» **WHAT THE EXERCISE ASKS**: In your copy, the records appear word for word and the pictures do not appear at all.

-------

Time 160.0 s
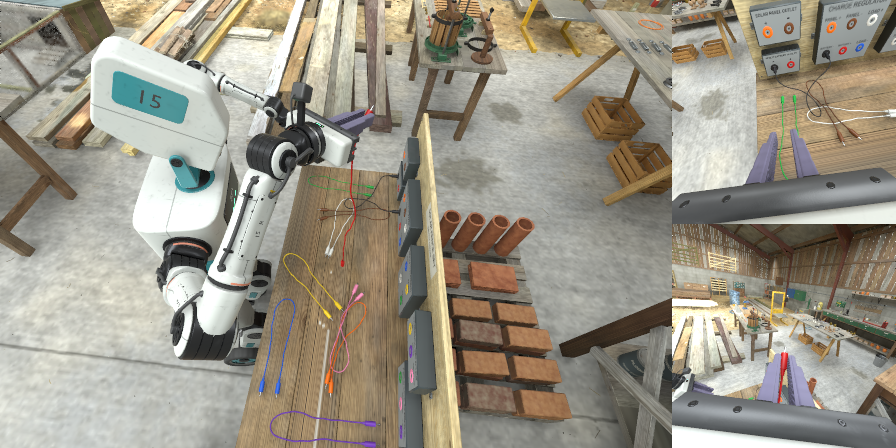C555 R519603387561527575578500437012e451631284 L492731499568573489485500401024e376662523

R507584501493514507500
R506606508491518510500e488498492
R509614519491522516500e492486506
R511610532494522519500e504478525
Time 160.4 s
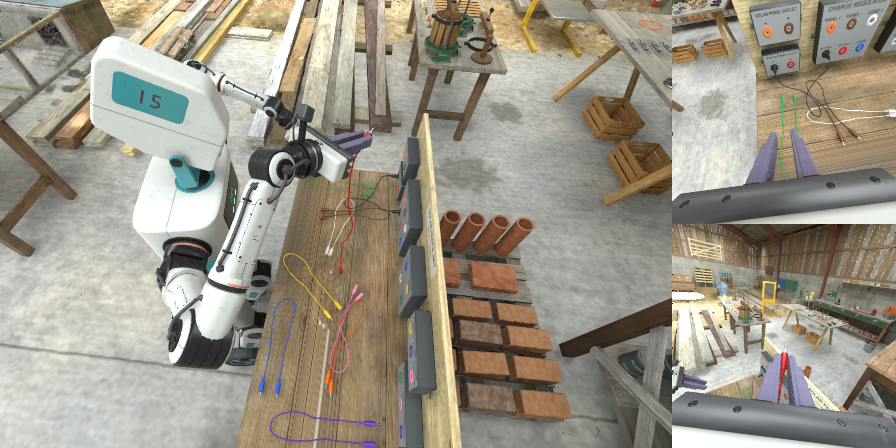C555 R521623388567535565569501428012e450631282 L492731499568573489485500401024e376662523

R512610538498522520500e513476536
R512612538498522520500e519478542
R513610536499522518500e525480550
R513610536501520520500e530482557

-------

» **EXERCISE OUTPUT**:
Time 160.0 s
C555 R519603387561527575578500437012e451631284 L492731499568573489485500401024e376662523

R507584501493514507500
R506606508491518510500e488498492
R509614519491522516500e492486506
R511610532494522519500e504478525
Time 160.4 s
C555 R521623388567535565569501428012e450631282 L492731499568573489485500401024e376662523

R512610538498522520500e513476536
R512612538498522520500e519478542
R513610536499522518500e525480550
R513610536501520520500e530482557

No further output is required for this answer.